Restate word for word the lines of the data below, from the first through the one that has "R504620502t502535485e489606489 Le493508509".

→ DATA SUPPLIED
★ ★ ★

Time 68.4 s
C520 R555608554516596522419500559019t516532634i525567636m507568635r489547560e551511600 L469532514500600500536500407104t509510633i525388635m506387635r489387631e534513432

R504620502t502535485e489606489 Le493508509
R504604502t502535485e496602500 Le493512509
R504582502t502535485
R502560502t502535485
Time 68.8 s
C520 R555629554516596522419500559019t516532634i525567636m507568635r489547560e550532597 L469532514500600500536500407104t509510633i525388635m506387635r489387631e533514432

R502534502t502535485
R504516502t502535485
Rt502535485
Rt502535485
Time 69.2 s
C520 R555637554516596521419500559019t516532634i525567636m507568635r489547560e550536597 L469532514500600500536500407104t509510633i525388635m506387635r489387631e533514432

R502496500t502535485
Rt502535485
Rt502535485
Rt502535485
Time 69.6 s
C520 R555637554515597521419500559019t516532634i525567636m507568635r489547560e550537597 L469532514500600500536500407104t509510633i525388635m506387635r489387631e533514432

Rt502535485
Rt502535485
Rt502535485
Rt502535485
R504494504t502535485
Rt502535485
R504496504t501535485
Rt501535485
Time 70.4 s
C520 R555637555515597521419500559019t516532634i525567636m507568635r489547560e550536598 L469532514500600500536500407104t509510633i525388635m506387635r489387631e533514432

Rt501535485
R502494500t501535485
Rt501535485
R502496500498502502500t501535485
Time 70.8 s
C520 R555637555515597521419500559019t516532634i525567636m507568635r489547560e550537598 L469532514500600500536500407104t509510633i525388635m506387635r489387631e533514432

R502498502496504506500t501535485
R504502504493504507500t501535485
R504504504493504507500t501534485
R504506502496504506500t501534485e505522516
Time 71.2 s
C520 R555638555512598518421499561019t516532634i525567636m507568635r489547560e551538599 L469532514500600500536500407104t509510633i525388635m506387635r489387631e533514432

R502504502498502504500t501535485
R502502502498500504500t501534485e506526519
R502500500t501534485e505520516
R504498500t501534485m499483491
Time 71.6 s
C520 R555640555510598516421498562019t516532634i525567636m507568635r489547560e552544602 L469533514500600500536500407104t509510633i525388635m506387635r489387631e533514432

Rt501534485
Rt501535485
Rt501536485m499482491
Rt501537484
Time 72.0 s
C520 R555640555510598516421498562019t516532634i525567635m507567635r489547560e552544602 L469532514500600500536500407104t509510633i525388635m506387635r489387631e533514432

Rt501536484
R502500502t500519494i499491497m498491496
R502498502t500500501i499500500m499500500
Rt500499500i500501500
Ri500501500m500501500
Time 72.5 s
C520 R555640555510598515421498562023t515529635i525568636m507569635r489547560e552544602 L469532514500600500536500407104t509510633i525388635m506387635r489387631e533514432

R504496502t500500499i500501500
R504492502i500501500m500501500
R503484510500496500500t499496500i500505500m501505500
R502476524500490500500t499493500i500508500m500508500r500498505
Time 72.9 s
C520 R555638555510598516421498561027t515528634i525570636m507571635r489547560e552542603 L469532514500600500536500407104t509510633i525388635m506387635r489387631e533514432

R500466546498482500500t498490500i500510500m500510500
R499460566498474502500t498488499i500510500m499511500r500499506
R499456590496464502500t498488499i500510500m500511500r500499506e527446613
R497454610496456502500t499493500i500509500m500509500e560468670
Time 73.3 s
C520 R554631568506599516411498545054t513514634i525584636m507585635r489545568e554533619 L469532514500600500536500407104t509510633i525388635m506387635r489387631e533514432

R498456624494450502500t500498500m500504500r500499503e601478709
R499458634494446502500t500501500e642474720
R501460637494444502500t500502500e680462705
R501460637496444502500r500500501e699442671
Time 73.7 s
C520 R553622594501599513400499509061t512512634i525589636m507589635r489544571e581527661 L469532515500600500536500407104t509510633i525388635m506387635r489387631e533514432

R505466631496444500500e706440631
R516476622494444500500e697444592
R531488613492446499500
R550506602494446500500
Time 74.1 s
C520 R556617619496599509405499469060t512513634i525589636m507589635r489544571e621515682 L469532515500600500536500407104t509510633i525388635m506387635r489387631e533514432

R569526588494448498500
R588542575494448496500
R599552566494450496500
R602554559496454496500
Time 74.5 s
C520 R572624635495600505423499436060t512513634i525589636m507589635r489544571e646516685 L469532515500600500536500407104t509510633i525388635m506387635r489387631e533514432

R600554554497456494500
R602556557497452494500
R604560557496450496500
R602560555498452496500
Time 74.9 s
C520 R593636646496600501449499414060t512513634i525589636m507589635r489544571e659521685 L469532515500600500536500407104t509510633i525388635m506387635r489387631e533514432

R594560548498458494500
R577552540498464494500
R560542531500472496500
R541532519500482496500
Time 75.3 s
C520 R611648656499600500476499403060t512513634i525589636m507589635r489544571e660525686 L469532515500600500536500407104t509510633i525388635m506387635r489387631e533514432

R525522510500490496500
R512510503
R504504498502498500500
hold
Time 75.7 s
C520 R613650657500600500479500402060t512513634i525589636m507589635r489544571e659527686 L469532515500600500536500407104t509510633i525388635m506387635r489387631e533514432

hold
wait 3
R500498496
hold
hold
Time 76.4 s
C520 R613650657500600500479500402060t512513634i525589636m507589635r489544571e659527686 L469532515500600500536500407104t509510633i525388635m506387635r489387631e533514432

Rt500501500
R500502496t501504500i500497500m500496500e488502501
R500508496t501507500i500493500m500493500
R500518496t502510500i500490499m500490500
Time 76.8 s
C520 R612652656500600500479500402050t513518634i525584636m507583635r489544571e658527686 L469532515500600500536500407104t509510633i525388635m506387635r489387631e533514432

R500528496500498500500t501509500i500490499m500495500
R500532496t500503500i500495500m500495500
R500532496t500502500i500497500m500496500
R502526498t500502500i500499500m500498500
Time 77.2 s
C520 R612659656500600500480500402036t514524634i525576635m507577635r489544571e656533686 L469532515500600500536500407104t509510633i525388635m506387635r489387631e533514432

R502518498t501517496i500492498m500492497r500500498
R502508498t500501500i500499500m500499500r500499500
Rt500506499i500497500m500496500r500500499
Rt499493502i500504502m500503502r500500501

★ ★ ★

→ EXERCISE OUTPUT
Time 68.4 s
C520 R555608554516596522419500559019t516532634i525567636m507568635r489547560e551511600 L469532514500600500536500407104t509510633i525388635m506387635r489387631e534513432

R504620502t502535485e489606489 Le493508509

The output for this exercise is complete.